Ai-je la possibilité de choisir le médiateur ou la médiatrice et comment identifier celui ou celle qui convient ?
Le choix s’opère librement pour autant que le médiateur ou la médiatrice proposé·e soit indépendant et recueille l’accord de toutes les parties concernées.
Ce sont souvent les avocates et avocats qui suggèrent un nom.
Les médiateurs et médiatrices du CAMABW, dont vous trouverez la liste sur ce site, sont tous des médiateurs et médiatrices agréé·es par la CFM.
Par ailleurs le site de la CFM contient la liste de tous les médiateurs et médiatrices agréé·es réparti·es par matière (familiale, sociale, civile et commerciale) et par localisation géographique.
Pourquoi la médiation est-elle généralement (beaucoup) plus rapide qu’un procès ?
Contrairement à la procédure judiciaire, les délais de la médiation sont maîtrisés par les parties et sont de l’ordre de 3 à 6 mois pour aboutir à un accord définitif.
En outre, la médiation permet d’éviter le temps supplémentaire occasionné par la procédure d’appel en matière judiciaire.
Combien coûte une médiation ?
Cela dépend du temps que le médiateur ou la médiatrice va consacrer à sa mission puisque ses honoraires sont calculés sur base d’un barème horaire préalablement défini avec les parties, qui s’en répartiront la charge, en règle générale, en parts égales.
Un médiateur avocat ou une médiatrice avocate propose un coût horaire comparable à celui pratiqué dans l’exercice de sa profession.
Faut-il se déplacer pour participer à une médiation ?

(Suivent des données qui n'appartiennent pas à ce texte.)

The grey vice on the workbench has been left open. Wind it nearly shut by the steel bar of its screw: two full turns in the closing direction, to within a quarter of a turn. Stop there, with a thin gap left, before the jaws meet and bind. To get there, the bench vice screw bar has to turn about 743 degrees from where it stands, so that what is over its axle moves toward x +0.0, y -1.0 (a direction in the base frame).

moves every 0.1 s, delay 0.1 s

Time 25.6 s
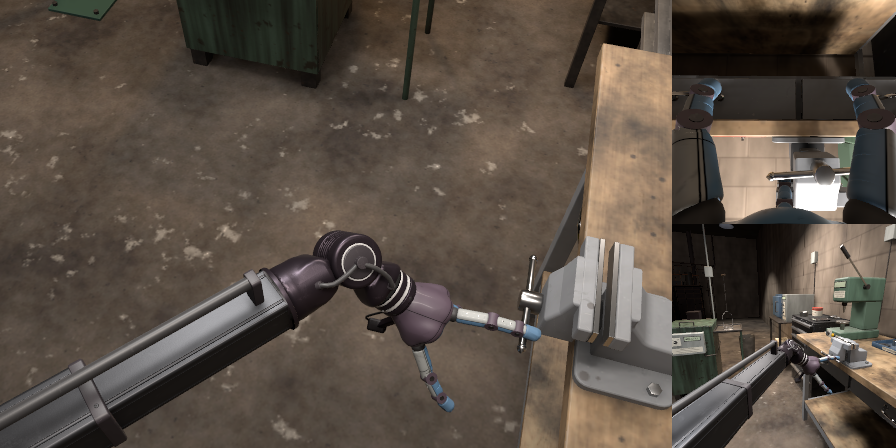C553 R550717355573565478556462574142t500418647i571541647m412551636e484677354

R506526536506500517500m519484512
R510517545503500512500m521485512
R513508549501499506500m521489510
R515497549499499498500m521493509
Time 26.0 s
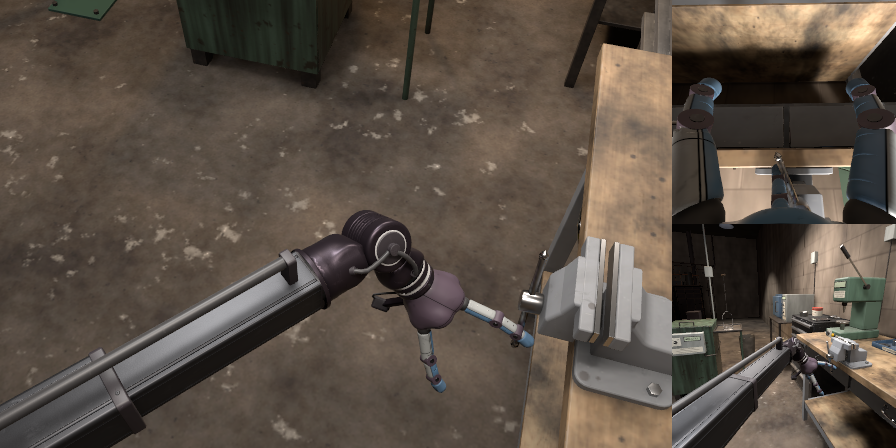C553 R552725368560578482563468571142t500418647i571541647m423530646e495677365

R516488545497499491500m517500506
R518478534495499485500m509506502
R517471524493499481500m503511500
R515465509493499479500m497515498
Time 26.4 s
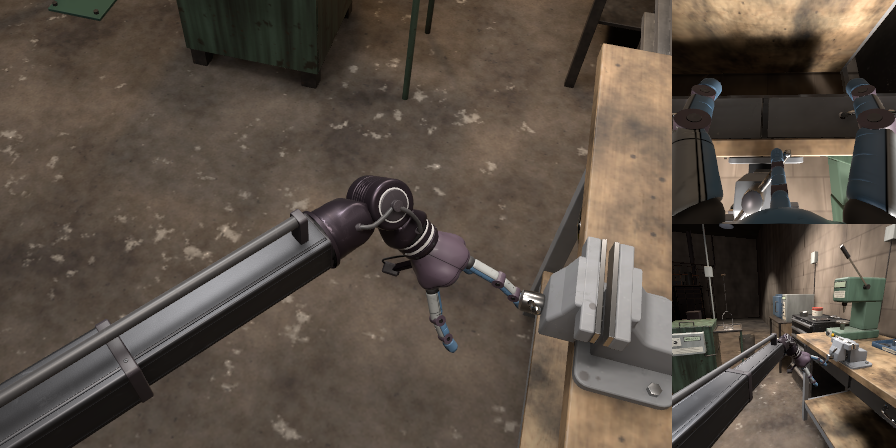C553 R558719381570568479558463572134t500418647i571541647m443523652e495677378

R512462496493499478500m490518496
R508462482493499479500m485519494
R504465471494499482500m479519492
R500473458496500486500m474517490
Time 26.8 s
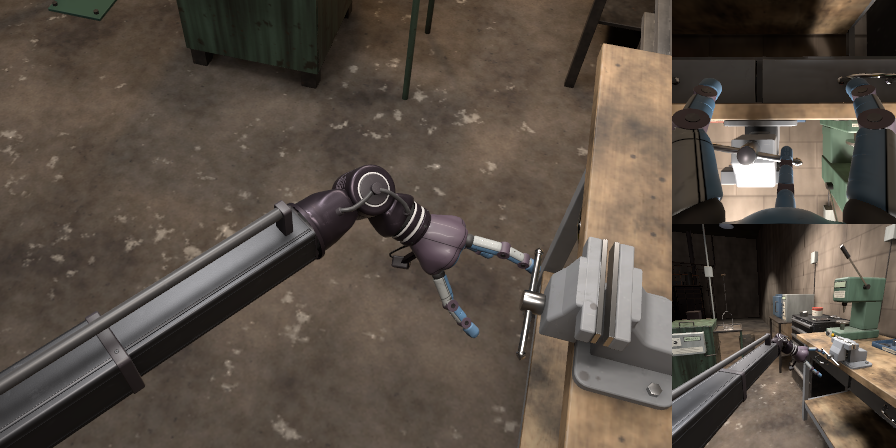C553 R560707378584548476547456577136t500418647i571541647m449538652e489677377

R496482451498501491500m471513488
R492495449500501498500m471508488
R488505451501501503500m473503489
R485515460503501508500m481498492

Le plus souvent, la médiation se déroule au rythme de 2 ou 3 (parfois davantage) séances organisées au cabinet du médiateur ou de la médiatrice, où la présence de chaque partie est requise.
Lorsque des circonstances le nécessitent (éloignement géographique, confinement …) la médiation peut être organisée sous forme de visio-conférence avec des règles particulières définies par la CFM.
Ai-je un recours contre le médiateur ou la médiatrice qui ne remplit pas correctement sa mission ?
Oui, la commission disciplinaire de la CFM est chargée en toute indépendance du traitement des plaintes contre les médiateurs et médiatrices.
En outre, le médiateur ou la médiatrice agréé·e doit souscrire et maintenir en permanence un contrat d’assurance RC professionnelle couvrant sa responsabilité dans le cadre de sa mission.
Dois-je être accompagné par un avocat ou une avocate lors d’une médiation ?
Ce n’est pas obligatoire. Toutefois, les conseils et l’appui d’un avocat ou d’une avocate sont précieux et bénéfiques pour le bon déroulement du processus de médiation.
Que faire si c’est ma société qui est concernée par la médiation ? Mon avocat ou avocate peut-il ou elle la représenter, comme auprès d’un tribunal ?
Non, la société participe à la médiation par le biais de son organe statutairement habilité à la représenter ou muni d’un mandat spécial, avec pouvoir de négocier et de transiger.
Puis-je m’exprimer dans la langue de mon choix ?
Oui, si elle est aussi pratiquée et acceptée par l’autre partie et le médiateur ou la médiatrice désigné·e.
Peut-on encore décider de recourir à la médiation après être engagé dans une procédure judiciaire ?
Oui, à tout moment, et même en degré d’appel, tant que le dossier n’a pas été mis en délibéré. Les juges incitent d’ailleurs de recourir à la médiation ou à la conciliation.
Que se passe-t-il si l’accord de médiation n’est pas correctement exécuté ?
Chaque partie à un accord de médiation dispose de la faculté de demander gratuitement au tribunal compétent de prononcer l’homologation de l’accord, ce qui lui confère une force d’exécution similaire à un jugement définitif.